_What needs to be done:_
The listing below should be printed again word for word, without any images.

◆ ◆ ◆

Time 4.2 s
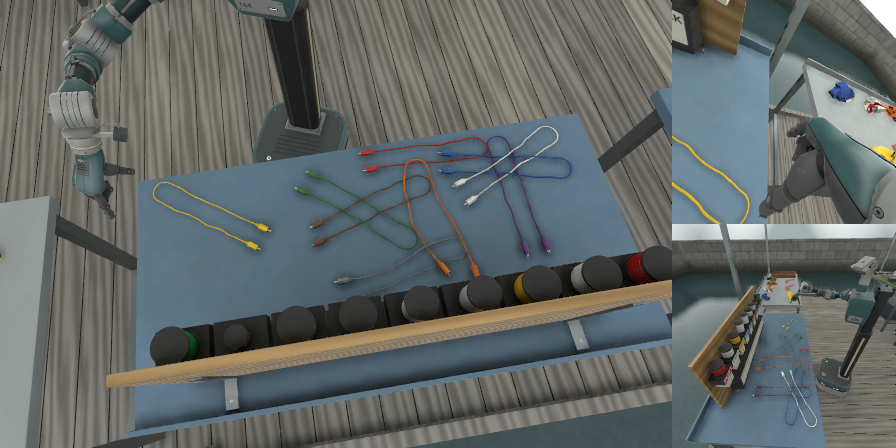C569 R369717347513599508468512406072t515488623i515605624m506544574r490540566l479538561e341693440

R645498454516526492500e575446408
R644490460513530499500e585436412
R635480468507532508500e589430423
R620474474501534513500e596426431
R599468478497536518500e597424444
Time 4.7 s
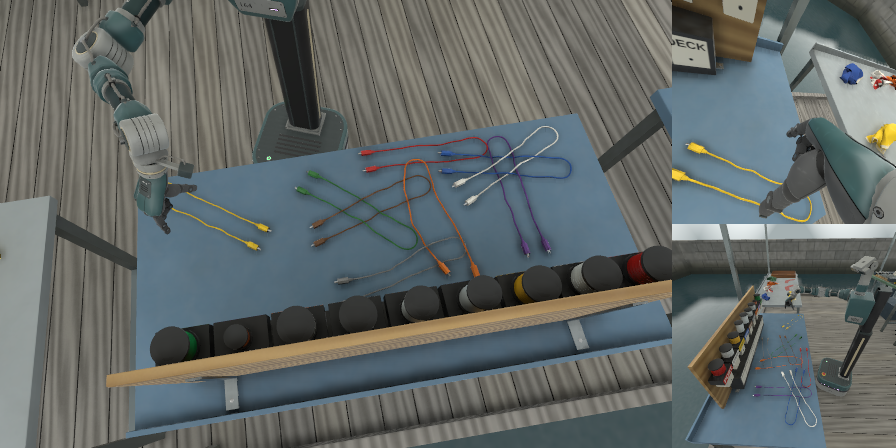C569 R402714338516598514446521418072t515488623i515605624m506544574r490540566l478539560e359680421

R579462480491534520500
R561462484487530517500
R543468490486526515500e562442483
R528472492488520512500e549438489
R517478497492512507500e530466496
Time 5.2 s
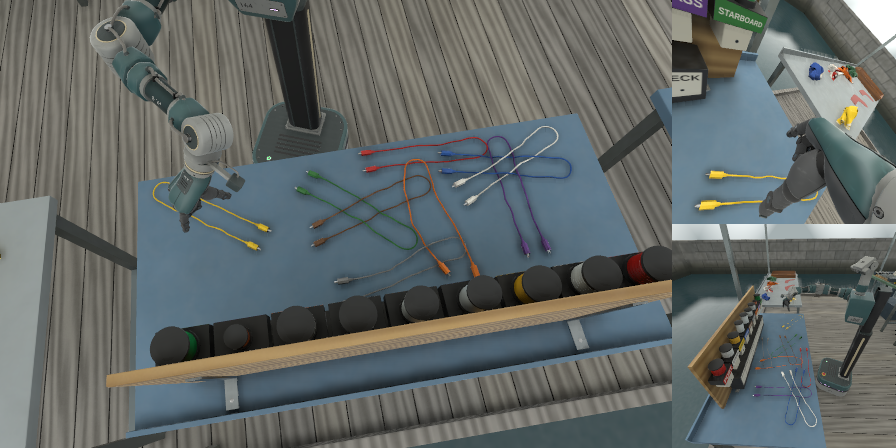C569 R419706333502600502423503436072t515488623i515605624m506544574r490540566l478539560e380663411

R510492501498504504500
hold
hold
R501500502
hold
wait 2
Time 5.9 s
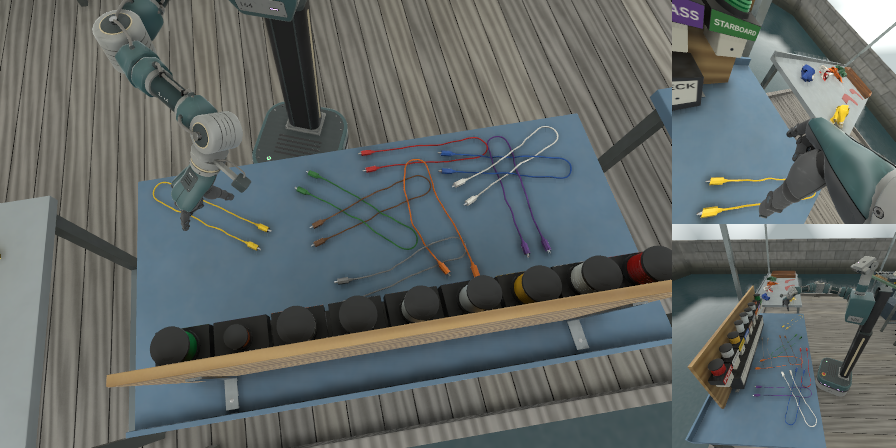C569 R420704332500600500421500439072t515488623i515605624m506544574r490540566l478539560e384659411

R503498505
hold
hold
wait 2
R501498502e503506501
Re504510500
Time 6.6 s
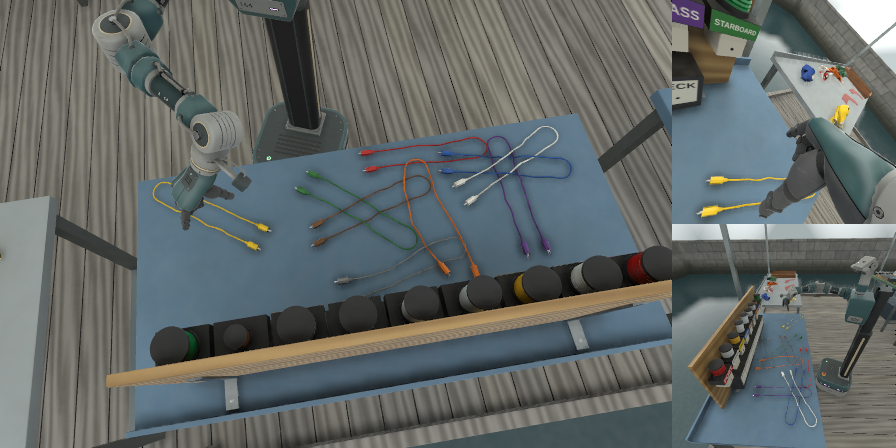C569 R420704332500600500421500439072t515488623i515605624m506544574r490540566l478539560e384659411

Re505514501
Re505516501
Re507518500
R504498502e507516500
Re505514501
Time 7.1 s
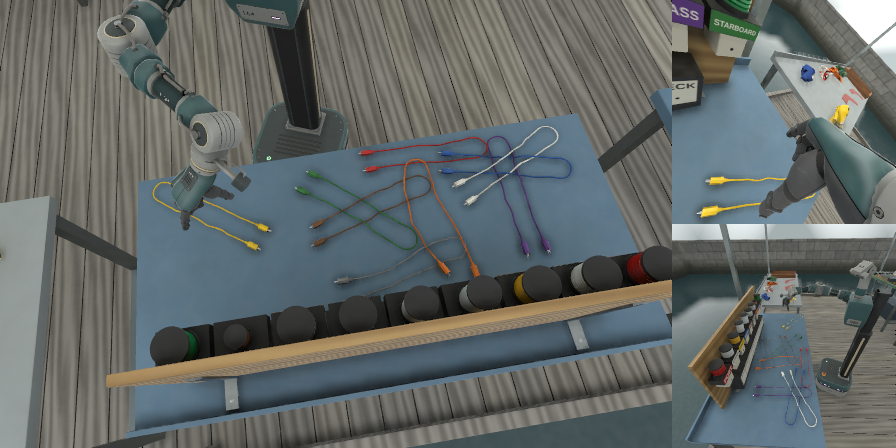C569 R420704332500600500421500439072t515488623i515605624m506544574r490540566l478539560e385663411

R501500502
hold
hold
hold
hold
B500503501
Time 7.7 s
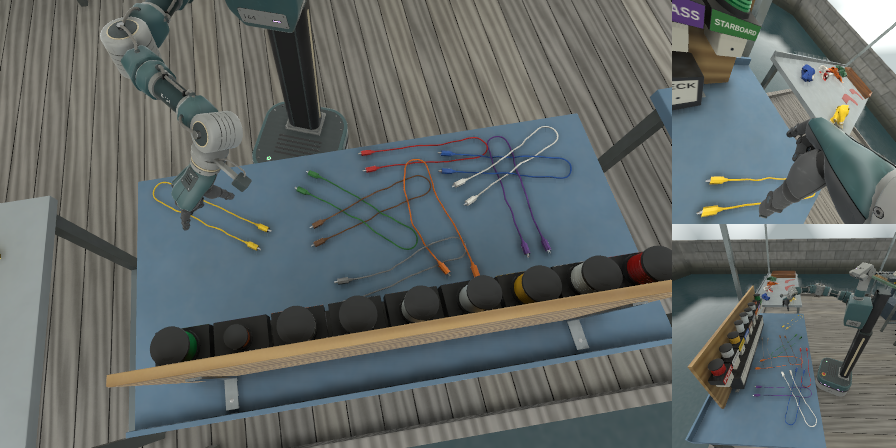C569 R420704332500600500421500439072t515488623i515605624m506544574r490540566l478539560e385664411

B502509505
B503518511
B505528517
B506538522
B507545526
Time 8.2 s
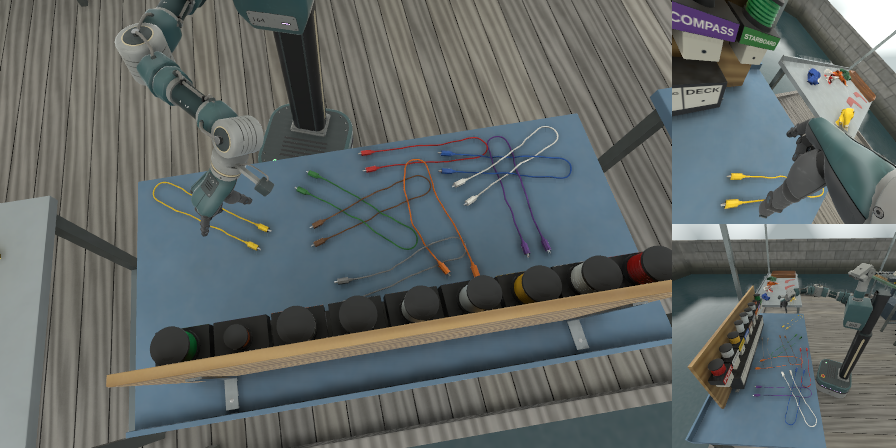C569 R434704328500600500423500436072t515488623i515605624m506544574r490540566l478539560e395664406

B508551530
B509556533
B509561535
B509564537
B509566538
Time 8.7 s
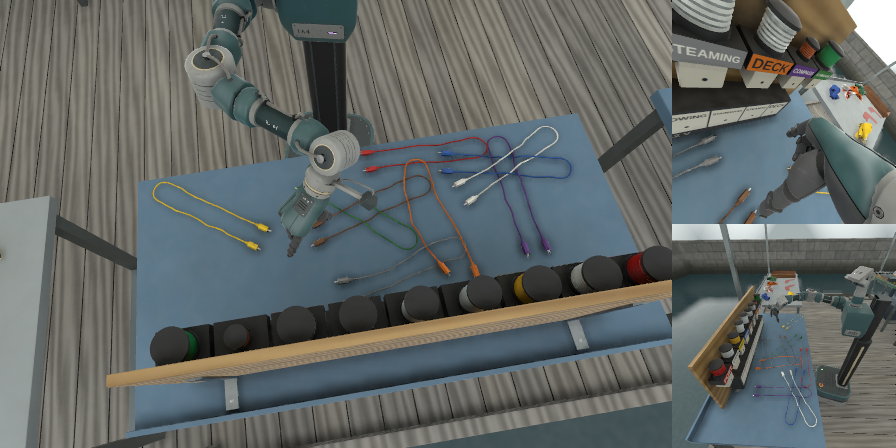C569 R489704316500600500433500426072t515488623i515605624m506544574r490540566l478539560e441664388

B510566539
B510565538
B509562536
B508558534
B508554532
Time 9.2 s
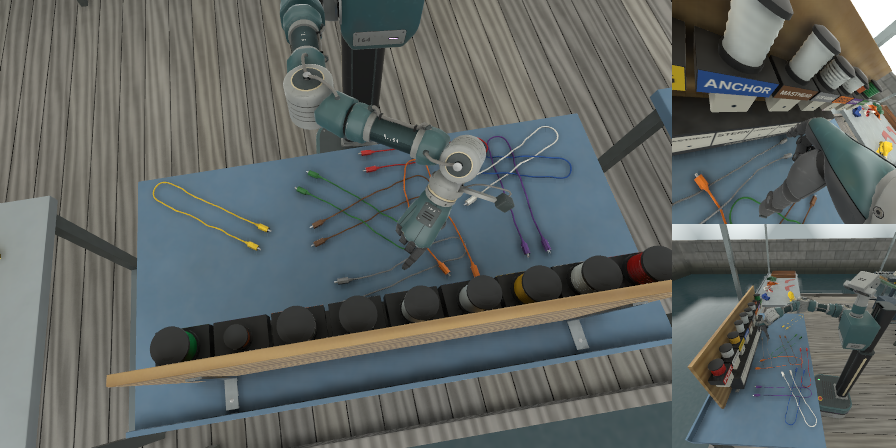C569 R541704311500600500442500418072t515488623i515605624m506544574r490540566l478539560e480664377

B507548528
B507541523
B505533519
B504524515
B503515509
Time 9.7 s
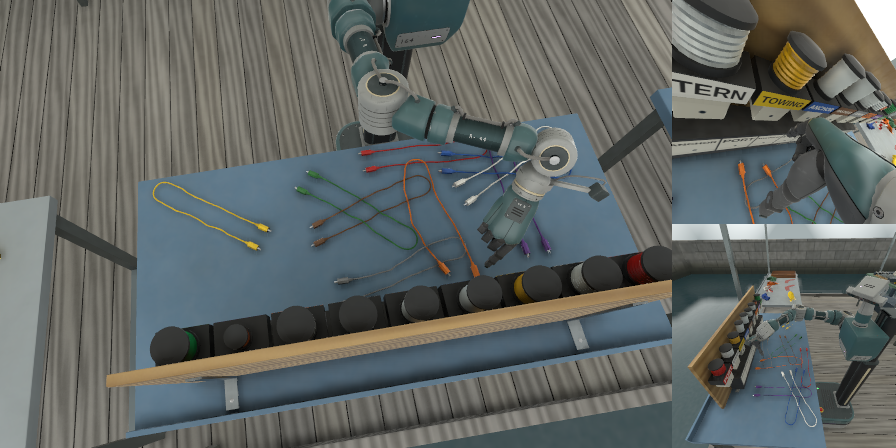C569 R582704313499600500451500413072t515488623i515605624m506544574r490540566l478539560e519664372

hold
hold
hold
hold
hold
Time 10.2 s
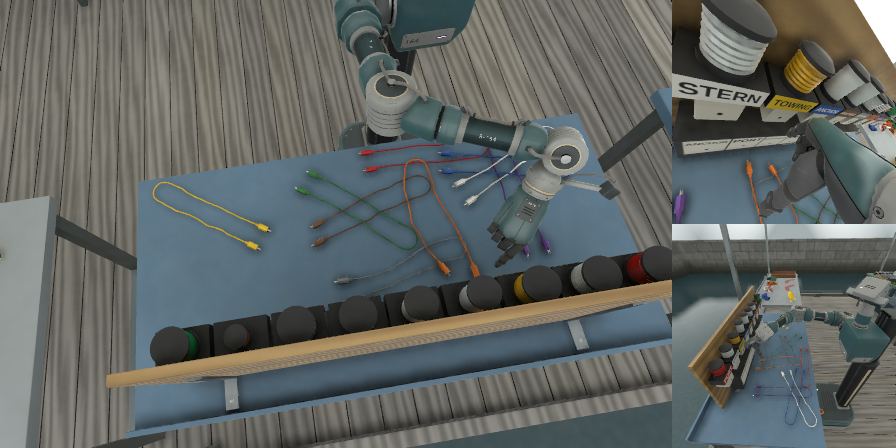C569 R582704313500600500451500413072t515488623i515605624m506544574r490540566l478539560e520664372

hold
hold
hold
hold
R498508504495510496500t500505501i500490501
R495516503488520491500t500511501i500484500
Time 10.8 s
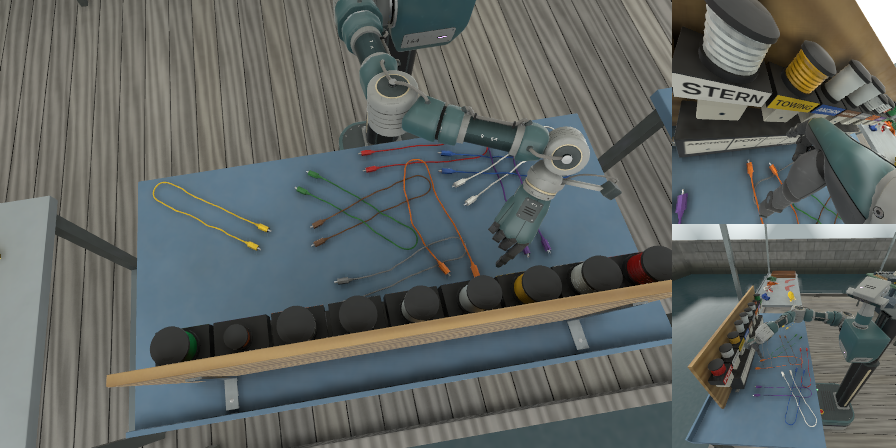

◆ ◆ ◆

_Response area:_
Time 4.2 s
C569 R369717347513599508468512406072t515488623i515605624m506544574r490540566l479538561e341693440

R645498454516526492500e575446408
R644490460513530499500e585436412
R635480468507532508500e589430423
R620474474501534513500e596426431
R599468478497536518500e597424444
Time 4.7 s
C569 R402714338516598514446521418072t515488623i515605624m506544574r490540566l478539560e359680421

R579462480491534520500
R561462484487530517500
R543468490486526515500e562442483
R528472492488520512500e549438489
R517478497492512507500e530466496
Time 5.2 s
C569 R419706333502600502423503436072t515488623i515605624m506544574r490540566l478539560e380663411

R510492501498504504500
hold
hold
R501500502
hold
wait 2
Time 5.9 s
C569 R420704332500600500421500439072t515488623i515605624m506544574r490540566l478539560e384659411

R503498505
hold
hold
wait 2
R501498502e503506501
Re504510500
Time 6.6 s
C569 R420704332500600500421500439072t515488623i515605624m506544574r490540566l478539560e384659411

Re505514501
Re505516501
Re507518500
R504498502e507516500
Re505514501
Time 7.1 s
C569 R420704332500600500421500439072t515488623i515605624m506544574r490540566l478539560e385663411

R501500502
hold
hold
hold
hold
B500503501
Time 7.7 s
C569 R420704332500600500421500439072t515488623i515605624m506544574r490540566l478539560e385664411

B502509505
B503518511
B505528517
B506538522
B507545526
Time 8.2 s
C569 R434704328500600500423500436072t515488623i515605624m506544574r490540566l478539560e395664406

B508551530
B509556533
B509561535
B509564537
B509566538
Time 8.7 s
C569 R489704316500600500433500426072t515488623i515605624m506544574r490540566l478539560e441664388

B510566539
B510565538
B509562536
B508558534
B508554532
Time 9.2 s
C569 R541704311500600500442500418072t515488623i515605624m506544574r490540566l478539560e480664377

B507548528
B507541523
B505533519
B504524515
B503515509
Time 9.7 s
C569 R582704313499600500451500413072t515488623i515605624m506544574r490540566l478539560e519664372

hold
hold
hold
hold
hold
Time 10.2 s
C569 R582704313500600500451500413072t515488623i515605624m506544574r490540566l478539560e520664372

hold
hold
hold
hold
R498508504495510496500t500505501i500490501
R495516503488520491500t500511501i500484500
Time 10.8 s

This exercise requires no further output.